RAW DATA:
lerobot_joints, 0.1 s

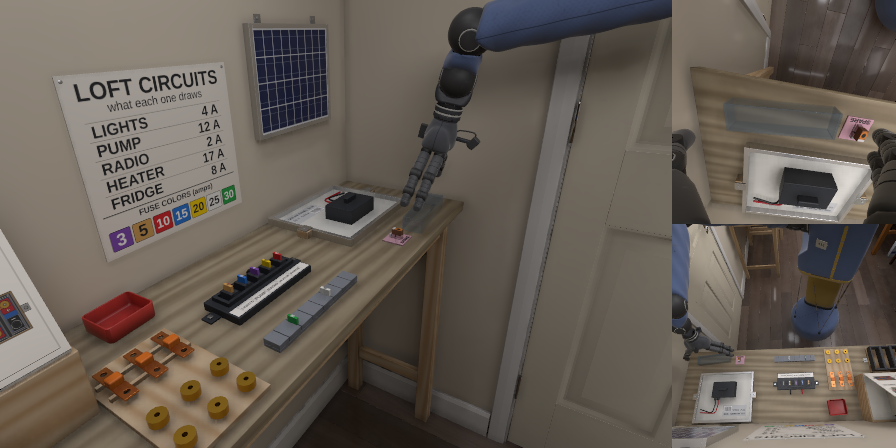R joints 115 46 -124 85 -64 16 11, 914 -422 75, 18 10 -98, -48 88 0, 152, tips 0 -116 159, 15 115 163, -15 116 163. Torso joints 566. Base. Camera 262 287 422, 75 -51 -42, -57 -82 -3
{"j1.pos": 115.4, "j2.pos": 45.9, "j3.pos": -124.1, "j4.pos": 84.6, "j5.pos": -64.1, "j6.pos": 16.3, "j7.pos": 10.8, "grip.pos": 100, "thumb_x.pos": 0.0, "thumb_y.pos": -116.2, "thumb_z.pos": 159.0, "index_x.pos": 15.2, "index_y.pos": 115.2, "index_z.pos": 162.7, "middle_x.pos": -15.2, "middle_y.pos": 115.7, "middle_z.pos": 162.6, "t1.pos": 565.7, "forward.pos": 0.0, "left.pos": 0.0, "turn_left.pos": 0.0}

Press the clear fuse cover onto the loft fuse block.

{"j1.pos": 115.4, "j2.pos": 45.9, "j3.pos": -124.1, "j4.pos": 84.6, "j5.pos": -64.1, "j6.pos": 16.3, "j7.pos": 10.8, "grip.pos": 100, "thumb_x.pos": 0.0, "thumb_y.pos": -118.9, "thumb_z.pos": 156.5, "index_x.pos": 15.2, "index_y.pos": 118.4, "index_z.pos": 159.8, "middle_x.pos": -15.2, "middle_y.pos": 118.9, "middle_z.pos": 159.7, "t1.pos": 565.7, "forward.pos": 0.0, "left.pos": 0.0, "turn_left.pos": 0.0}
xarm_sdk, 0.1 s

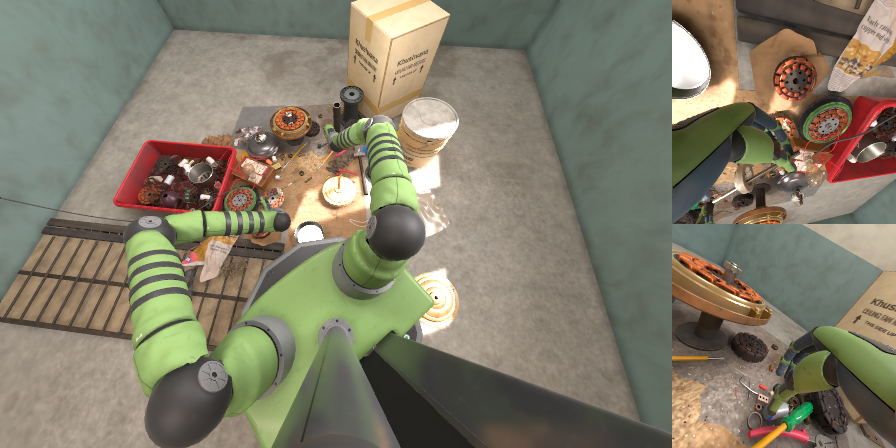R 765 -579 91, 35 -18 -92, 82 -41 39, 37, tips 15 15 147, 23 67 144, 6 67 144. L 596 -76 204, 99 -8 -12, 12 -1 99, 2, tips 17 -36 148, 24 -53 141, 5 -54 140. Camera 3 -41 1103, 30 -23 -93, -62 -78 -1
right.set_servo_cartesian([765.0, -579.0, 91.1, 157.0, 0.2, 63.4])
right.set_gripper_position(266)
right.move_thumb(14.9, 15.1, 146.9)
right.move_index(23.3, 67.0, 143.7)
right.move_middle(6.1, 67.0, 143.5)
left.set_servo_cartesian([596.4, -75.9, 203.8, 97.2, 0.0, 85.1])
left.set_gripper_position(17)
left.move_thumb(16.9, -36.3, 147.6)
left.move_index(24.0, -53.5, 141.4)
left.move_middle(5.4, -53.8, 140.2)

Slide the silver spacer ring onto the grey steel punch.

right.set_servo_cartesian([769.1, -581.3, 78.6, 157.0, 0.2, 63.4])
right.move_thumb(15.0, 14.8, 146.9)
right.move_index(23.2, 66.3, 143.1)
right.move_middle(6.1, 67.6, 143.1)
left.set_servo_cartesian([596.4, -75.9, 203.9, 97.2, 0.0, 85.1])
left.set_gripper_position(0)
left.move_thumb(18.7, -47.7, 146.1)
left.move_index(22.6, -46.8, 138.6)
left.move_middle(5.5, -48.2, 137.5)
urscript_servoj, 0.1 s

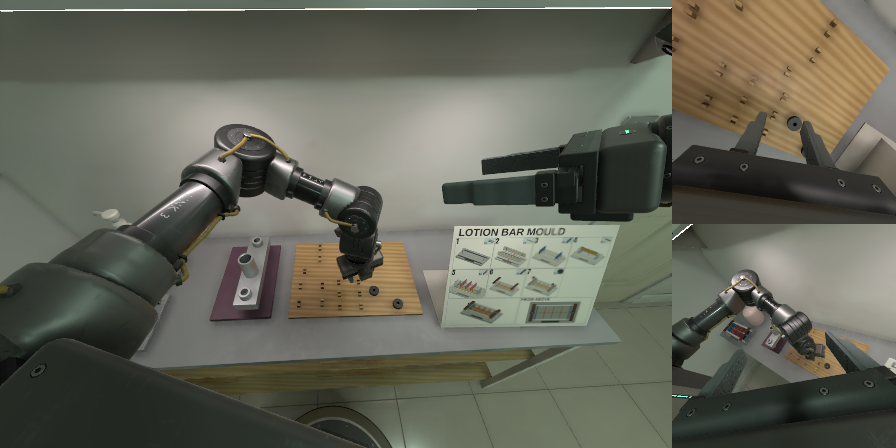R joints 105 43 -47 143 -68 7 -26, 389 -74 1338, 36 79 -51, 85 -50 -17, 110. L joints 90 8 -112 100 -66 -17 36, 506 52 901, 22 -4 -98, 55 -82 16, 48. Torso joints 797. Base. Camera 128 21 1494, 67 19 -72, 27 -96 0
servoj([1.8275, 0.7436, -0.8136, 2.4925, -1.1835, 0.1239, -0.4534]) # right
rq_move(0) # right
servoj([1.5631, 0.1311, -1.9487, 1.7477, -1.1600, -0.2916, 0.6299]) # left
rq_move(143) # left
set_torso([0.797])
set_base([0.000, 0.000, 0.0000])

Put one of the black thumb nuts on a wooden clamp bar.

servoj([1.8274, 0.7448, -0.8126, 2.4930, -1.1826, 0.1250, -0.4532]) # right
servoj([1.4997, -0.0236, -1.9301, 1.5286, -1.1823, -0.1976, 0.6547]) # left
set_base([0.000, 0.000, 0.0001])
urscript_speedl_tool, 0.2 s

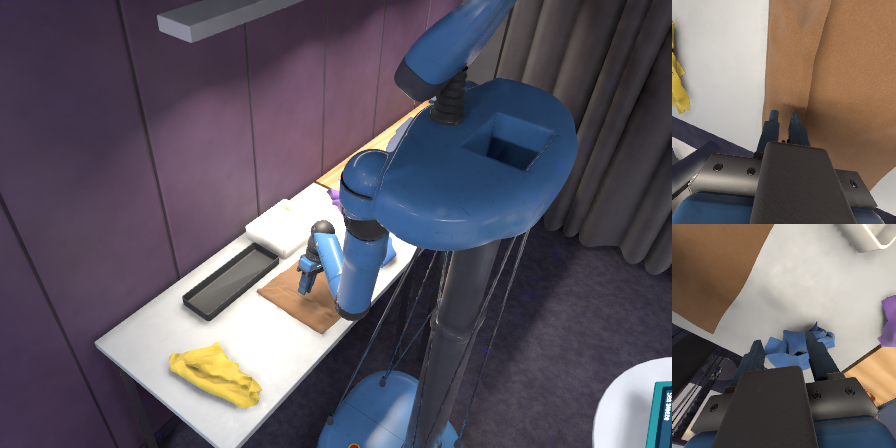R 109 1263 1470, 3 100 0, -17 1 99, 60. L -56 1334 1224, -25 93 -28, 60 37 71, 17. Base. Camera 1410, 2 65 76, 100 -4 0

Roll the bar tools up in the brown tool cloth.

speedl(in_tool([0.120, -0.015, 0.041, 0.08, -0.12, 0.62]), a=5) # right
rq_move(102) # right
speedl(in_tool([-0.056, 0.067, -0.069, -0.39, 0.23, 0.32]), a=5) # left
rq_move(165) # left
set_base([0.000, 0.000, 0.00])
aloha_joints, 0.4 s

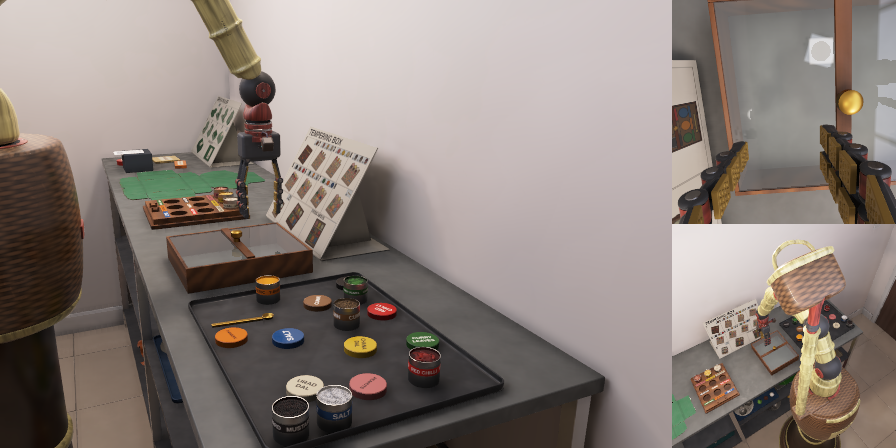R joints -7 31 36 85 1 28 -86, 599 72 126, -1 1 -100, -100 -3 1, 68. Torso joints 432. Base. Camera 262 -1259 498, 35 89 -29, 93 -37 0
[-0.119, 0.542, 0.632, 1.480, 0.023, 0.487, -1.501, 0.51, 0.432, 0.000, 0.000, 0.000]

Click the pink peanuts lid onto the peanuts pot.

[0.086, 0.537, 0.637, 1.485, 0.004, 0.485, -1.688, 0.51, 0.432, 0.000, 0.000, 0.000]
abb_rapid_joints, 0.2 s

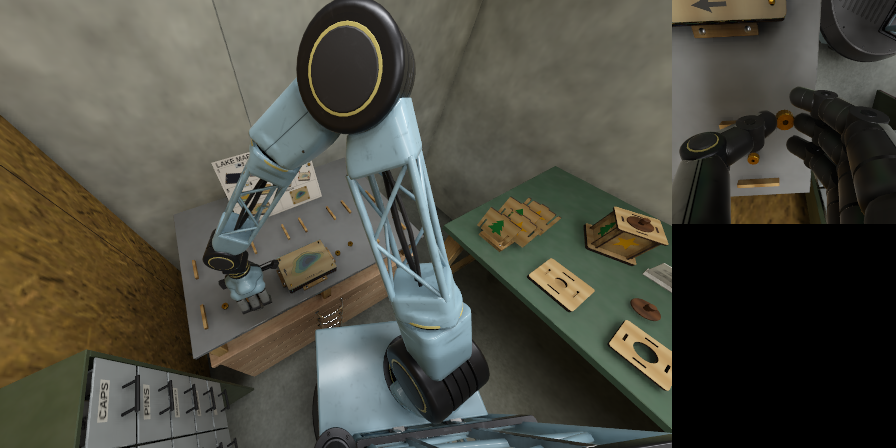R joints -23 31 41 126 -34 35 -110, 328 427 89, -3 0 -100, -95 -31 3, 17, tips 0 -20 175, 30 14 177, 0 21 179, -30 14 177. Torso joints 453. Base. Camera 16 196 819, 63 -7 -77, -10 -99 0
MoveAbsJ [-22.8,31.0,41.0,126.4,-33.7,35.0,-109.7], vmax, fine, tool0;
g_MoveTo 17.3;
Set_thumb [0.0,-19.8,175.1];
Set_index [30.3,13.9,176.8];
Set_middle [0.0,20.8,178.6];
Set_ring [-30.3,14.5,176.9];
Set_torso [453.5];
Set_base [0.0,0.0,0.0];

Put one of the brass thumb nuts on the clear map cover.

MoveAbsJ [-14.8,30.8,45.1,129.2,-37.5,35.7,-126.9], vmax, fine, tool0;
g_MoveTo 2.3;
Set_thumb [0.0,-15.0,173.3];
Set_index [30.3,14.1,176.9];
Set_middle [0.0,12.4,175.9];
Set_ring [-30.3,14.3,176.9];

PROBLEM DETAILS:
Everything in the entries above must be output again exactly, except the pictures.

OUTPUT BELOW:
lerobot_joints, 0.1 s

R joints 115 46 -124 85 -64 16 11, 914 -422 75, 18 10 -98, -48 88 0, 152, tips 0 -116 159, 15 115 163, -15 116 163. Torso joints 566. Base. Camera 262 287 422, 75 -51 -42, -57 -82 -3
{"j1.pos": 115.4, "j2.pos": 45.9, "j3.pos": -124.1, "j4.pos": 84.6, "j5.pos": -64.1, "j6.pos": 16.3, "j7.pos": 10.8, "grip.pos": 100, "thumb_x.pos": 0.0, "thumb_y.pos": -116.2, "thumb_z.pos": 159.0, "index_x.pos": 15.2, "index_y.pos": 115.2, "index_z.pos": 162.7, "middle_x.pos": -15.2, "middle_y.pos": 115.7, "middle_z.pos": 162.6, "t1.pos": 565.7, "forward.pos": 0.0, "left.pos": 0.0, "turn_left.pos": 0.0}

Press the clear fuse cover onto the loft fuse block.

{"j1.pos": 115.4, "j2.pos": 45.9, "j3.pos": -124.1, "j4.pos": 84.6, "j5.pos": -64.1, "j6.pos": 16.3, "j7.pos": 10.8, "grip.pos": 100, "thumb_x.pos": 0.0, "thumb_y.pos": -118.9, "thumb_z.pos": 156.5, "index_x.pos": 15.2, "index_y.pos": 118.4, "index_z.pos": 159.8, "middle_x.pos": -15.2, "middle_y.pos": 118.9, "middle_z.pos": 159.7, "t1.pos": 565.7, "forward.pos": 0.0, "left.pos": 0.0, "turn_left.pos": 0.0}
xarm_sdk, 0.1 s

R 765 -579 91, 35 -18 -92, 82 -41 39, 37, tips 15 15 147, 23 67 144, 6 67 144. L 596 -76 204, 99 -8 -12, 12 -1 99, 2, tips 17 -36 148, 24 -53 141, 5 -54 140. Camera 3 -41 1103, 30 -23 -93, -62 -78 -1
right.set_servo_cartesian([765.0, -579.0, 91.1, 157.0, 0.2, 63.4])
right.set_gripper_position(266)
right.move_thumb(14.9, 15.1, 146.9)
right.move_index(23.3, 67.0, 143.7)
right.move_middle(6.1, 67.0, 143.5)
left.set_servo_cartesian([596.4, -75.9, 203.8, 97.2, 0.0, 85.1])
left.set_gripper_position(17)
left.move_thumb(16.9, -36.3, 147.6)
left.move_index(24.0, -53.5, 141.4)
left.move_middle(5.4, -53.8, 140.2)

Slide the silver spacer ring onto the grey steel punch.

right.set_servo_cartesian([769.1, -581.3, 78.6, 157.0, 0.2, 63.4])
right.move_thumb(15.0, 14.8, 146.9)
right.move_index(23.2, 66.3, 143.1)
right.move_middle(6.1, 67.6, 143.1)
left.set_servo_cartesian([596.4, -75.9, 203.9, 97.2, 0.0, 85.1])
left.set_gripper_position(0)
left.move_thumb(18.7, -47.7, 146.1)
left.move_index(22.6, -46.8, 138.6)
left.move_middle(5.5, -48.2, 137.5)
urscript_servoj, 0.1 s

R joints 105 43 -47 143 -68 7 -26, 389 -74 1338, 36 79 -51, 85 -50 -17, 110. L joints 90 8 -112 100 -66 -17 36, 506 52 901, 22 -4 -98, 55 -82 16, 48. Torso joints 797. Base. Camera 128 21 1494, 67 19 -72, 27 -96 0
servoj([1.8275, 0.7436, -0.8136, 2.4925, -1.1835, 0.1239, -0.4534]) # right
rq_move(0) # right
servoj([1.5631, 0.1311, -1.9487, 1.7477, -1.1600, -0.2916, 0.6299]) # left
rq_move(143) # left
set_torso([0.797])
set_base([0.000, 0.000, 0.0000])

Put one of the black thumb nuts on a wooden clamp bar.

servoj([1.8274, 0.7448, -0.8126, 2.4930, -1.1826, 0.1250, -0.4532]) # right
servoj([1.4997, -0.0236, -1.9301, 1.5286, -1.1823, -0.1976, 0.6547]) # left
set_base([0.000, 0.000, 0.0001])
urscript_speedl_tool, 0.2 s

R 109 1263 1470, 3 100 0, -17 1 99, 60. L -56 1334 1224, -25 93 -28, 60 37 71, 17. Base. Camera 1410, 2 65 76, 100 -4 0

Roll the bar tools up in the brown tool cloth.

speedl(in_tool([0.120, -0.015, 0.041, 0.08, -0.12, 0.62]), a=5) # right
rq_move(102) # right
speedl(in_tool([-0.056, 0.067, -0.069, -0.39, 0.23, 0.32]), a=5) # left
rq_move(165) # left
set_base([0.000, 0.000, 0.00])
aloha_joints, 0.4 s

R joints -7 31 36 85 1 28 -86, 599 72 126, -1 1 -100, -100 -3 1, 68. Torso joints 432. Base. Camera 262 -1259 498, 35 89 -29, 93 -37 0
[-0.119, 0.542, 0.632, 1.480, 0.023, 0.487, -1.501, 0.51, 0.432, 0.000, 0.000, 0.000]

Click the pink peanuts lid onto the peanuts pot.

[0.086, 0.537, 0.637, 1.485, 0.004, 0.485, -1.688, 0.51, 0.432, 0.000, 0.000, 0.000]
abb_rapid_joints, 0.2 s

R joints -23 31 41 126 -34 35 -110, 328 427 89, -3 0 -100, -95 -31 3, 17, tips 0 -20 175, 30 14 177, 0 21 179, -30 14 177. Torso joints 453. Base. Camera 16 196 819, 63 -7 -77, -10 -99 0
MoveAbsJ [-22.8,31.0,41.0,126.4,-33.7,35.0,-109.7], vmax, fine, tool0;
g_MoveTo 17.3;
Set_thumb [0.0,-19.8,175.1];
Set_index [30.3,13.9,176.8];
Set_middle [0.0,20.8,178.6];
Set_ring [-30.3,14.5,176.9];
Set_torso [453.5];
Set_base [0.0,0.0,0.0];

Put one of the brass thumb nuts on the clear map cover.

MoveAbsJ [-14.8,30.8,45.1,129.2,-37.5,35.7,-126.9], vmax, fine, tool0;
g_MoveTo 2.3;
Set_thumb [0.0,-15.0,173.3];
Set_index [30.3,14.1,176.9];
Set_middle [0.0,12.4,175.9];
Set_ring [-30.3,14.3,176.9];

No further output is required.